Cyclic means a cyclic permutation of the operands:
$$
{\bf A} \to {\bf B}, {\bf B} \to {\bf C}, {\bf C} \to {\bf A}
\quad
a \to b, b \to c, c \to a
$$
This gives
$$
{\bf A} = \frac{{\bf b}\times {\bf c}}{{\bf a}\cdot({\bf b}\times {\bf c})}
\quad
{\bf B} = \frac{{\bf c}\times {\bf a}}{{\bf b}\cdot({\bf c}\times {\bf a})}
\quad
{\bf C} = \frac{{\bf a}\times {\bf b}}{{\bf c}\cdot({\bf a}\times {\bf b})}
$$
and
$$
{\bf a} = \frac{{\bf B}\times {\bf C}}{{\bf A}\cdot({\bf B}\times {\bf C})}
\quad
{\bf b} = \frac{{\bf C}\times {\bf A}}{{\bf B}\cdot({\bf C}\times {\bf A})}
\quad
{\bf c} = \frac{{\bf A}\times {\bf B}}{{\bf C}\cdot({\bf A}\times {\bf B})}
$$
From Reciprocal Lattice
[..] the "crystallographer's" definition, comes
from defining the reciprocal lattice to be $e^{2 \pi
i\mathbf{K}\cdot\mathbf{R}}=1$ which changes the definitions of
the reciprocal lattice vectors to be
$ \mathbf{b_{1}}=\frac{\mathbf{a_{2}} \times
\mathbf{a_{3}}}{\mathbf{a_{1}} \cdot (\mathbf{a_{2}} \times
\mathbf{a_{3}})}$ and so on for the other vectors.

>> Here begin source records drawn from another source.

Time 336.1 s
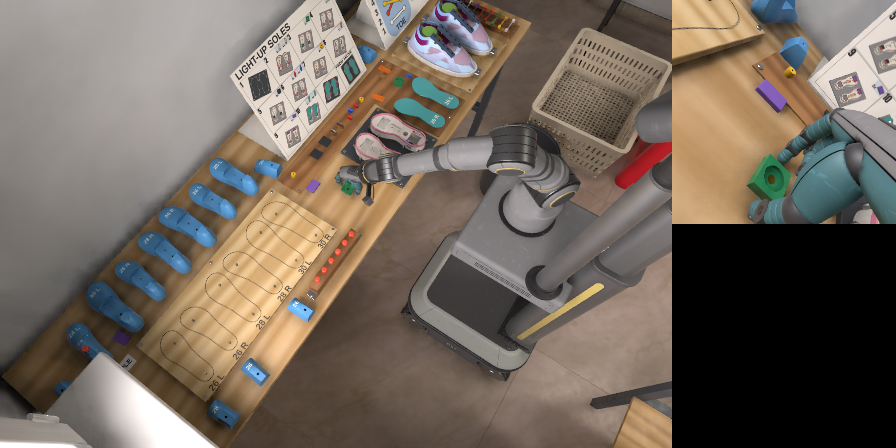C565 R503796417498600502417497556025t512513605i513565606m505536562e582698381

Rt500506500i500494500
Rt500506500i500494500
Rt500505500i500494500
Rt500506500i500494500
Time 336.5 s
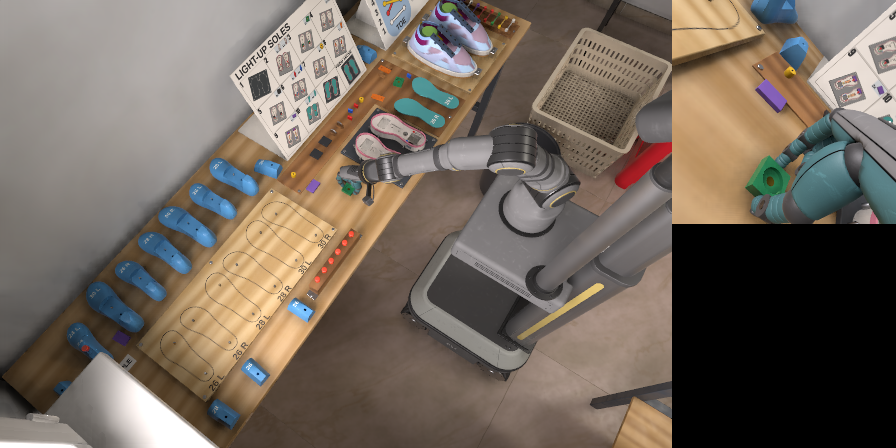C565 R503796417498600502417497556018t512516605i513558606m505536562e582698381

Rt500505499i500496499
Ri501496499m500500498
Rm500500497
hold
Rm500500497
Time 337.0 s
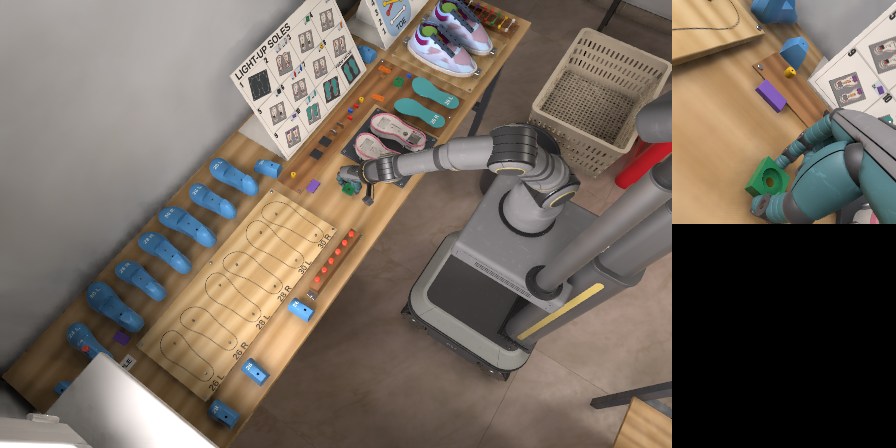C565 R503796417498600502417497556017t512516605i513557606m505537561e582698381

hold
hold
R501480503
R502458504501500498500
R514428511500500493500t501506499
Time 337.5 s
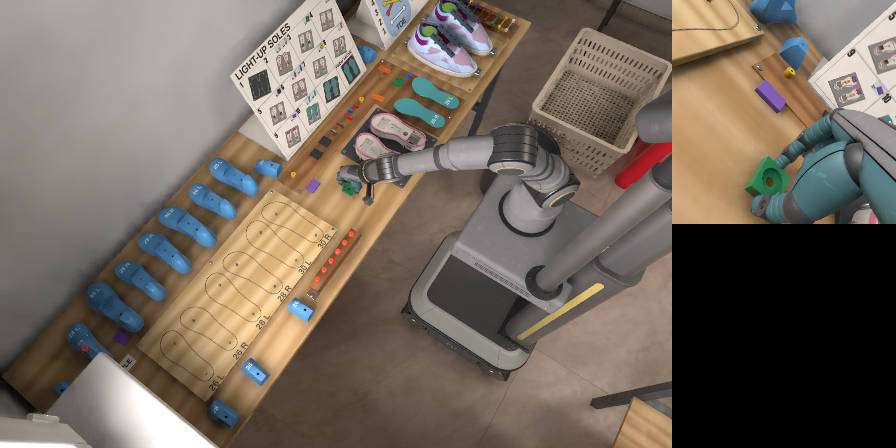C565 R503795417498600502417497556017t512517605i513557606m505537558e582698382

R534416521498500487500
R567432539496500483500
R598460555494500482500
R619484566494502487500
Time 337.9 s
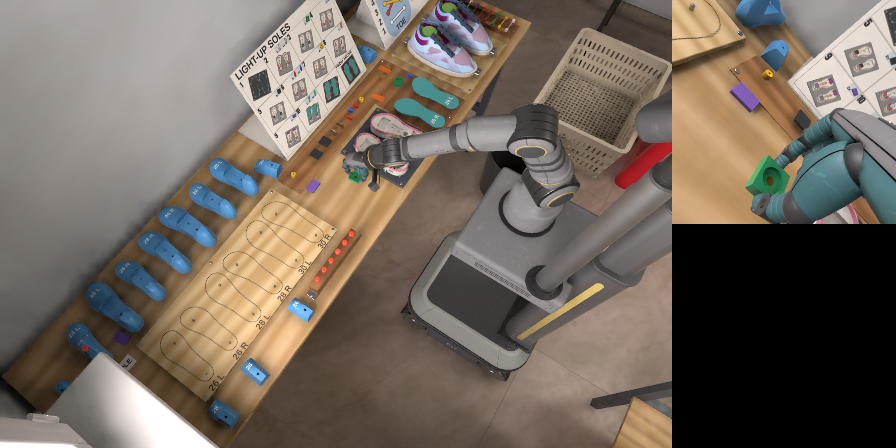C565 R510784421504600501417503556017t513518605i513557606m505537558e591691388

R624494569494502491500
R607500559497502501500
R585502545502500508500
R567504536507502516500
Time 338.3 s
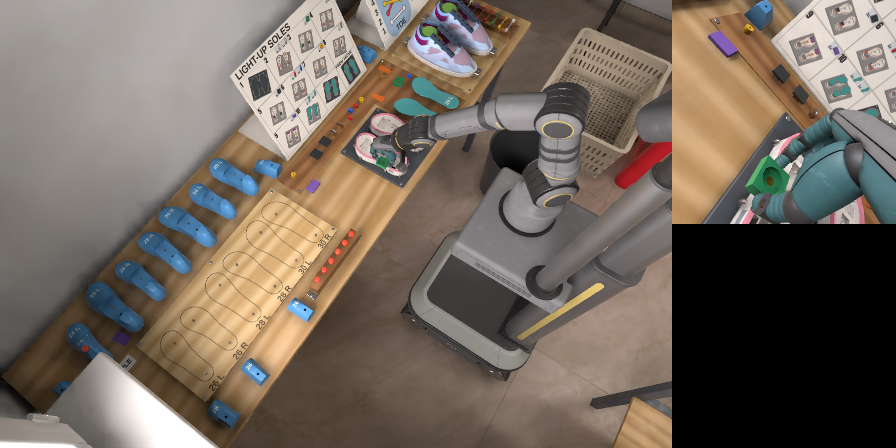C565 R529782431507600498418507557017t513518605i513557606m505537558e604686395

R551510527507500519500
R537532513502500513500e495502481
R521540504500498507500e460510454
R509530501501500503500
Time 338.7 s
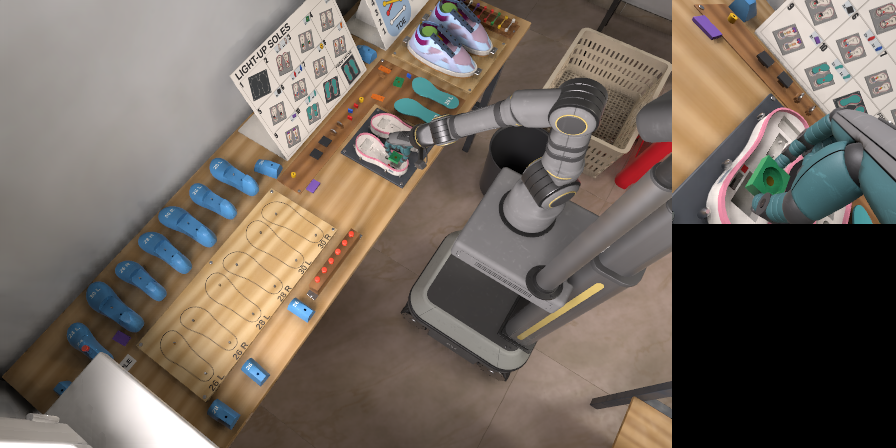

The
crystallographer's definition has the advantage that the definition of
$\mathbf{b_{1}}$ is just the reciprocal magnitude of
$\mathbf{a_{1}}$ in the direction of $\mathbf{a_{2}}
\times \mathbf{a_{3}}$, dropping the factor of $2
\pi$.
Checking the magnitude:
$$
\lVert{\bf A}\rVert = \frac{\lVert {\bf b} \times{\bf c}\rVert}{\lVert{\bf a}\rVert\lVert{\bf b}\times {\bf c}\rVert\cos\angle({\bf a}, {\bf b} \times{\bf c})}
=
\frac{1}{\lVert{\bf a}\rVert ({\bf e_a} \cdot {\bf e}_{{\bf b} \times{\bf c}})}
$$
Solving the question:
Using the "bac-cab" rule
${\bf a}\times({\bf b}\times{\bf c}) = {\bf b}({\bf a}\cdot {\bf c}) - {\bf c}({\bf a}\cdot {\bf b})$ we go for the nominator of ${\bf B}\times{\bf C}$:
$$
({\bf c}\times {\bf a})\times({\bf a}\times{\bf b}) =
{\bf a}(({\bf c}\times{\bf a})\cdot{\bf b})-{\bf b}(({\bf c}\times{\bf a})\cdot{\bf a})=
{\bf a}(({\bf c}\times{\bf a})\cdot{\bf b})
$$
because ${\bf c}\times{\bf a} \perp {\bf a}$.
This gives
$$
{\bf B}\times{\bf C}
=
\frac{{\bf a}(({\bf c}\times{\bf a})\cdot{\bf b})}{({\bf b}\cdot({\bf c}\times {\bf a}))({\bf c}\cdot({\bf a}\times {\bf b}))}
=
\frac{{\bf a}}{{\bf c}\cdot({\bf a}\times {\bf b})} \\
{\bf A}\cdot({\bf B}\times{\bf C})
=
\frac{{\bf b}\times {\bf c}}{{\bf a}\cdot({\bf b}\times {\bf c})}
\cdot
\frac{{\bf a}}{{\bf c}\cdot({\bf a}\times {\bf b})}
=
\frac{1}{{\bf c}\cdot({\bf a}\times {\bf b})}
$$
Dividing those gives the desired result
$$
\frac{{\bf B}\times{\bf C}}{{\bf A}\cdot({\bf B}\times{\bf C})}
=
\frac{{\bf c}\cdot({\bf a}\times {\bf b})\,{\bf a}}{{\bf c}\cdot({\bf a}\times {\bf b})}
= {\bf a}
$$